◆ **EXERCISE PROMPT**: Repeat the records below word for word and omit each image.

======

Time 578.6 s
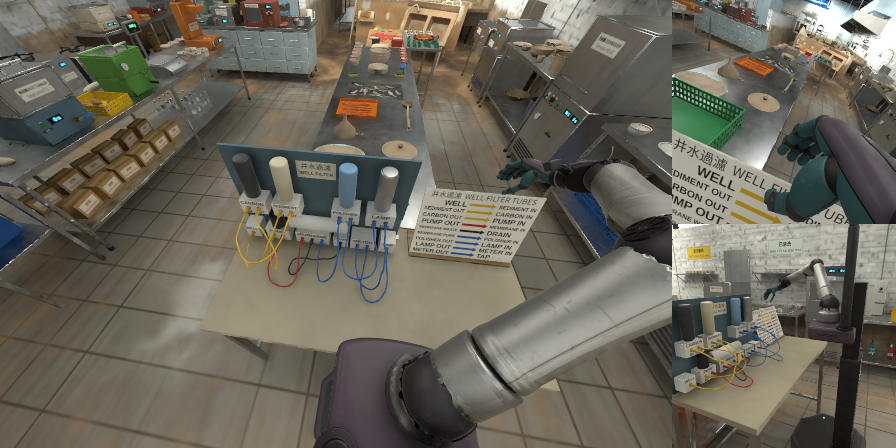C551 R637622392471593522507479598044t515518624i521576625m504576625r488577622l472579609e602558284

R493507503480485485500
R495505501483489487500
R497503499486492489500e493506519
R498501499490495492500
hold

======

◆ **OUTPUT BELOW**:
Time 578.6 s
C551 R637622392471593522507479598044t515518624i521576625m504576625r488577622l472579609e602558284

R493507503480485485500
R495505501483489487500
R497503499486492489500e493506519
R498501499490495492500
hold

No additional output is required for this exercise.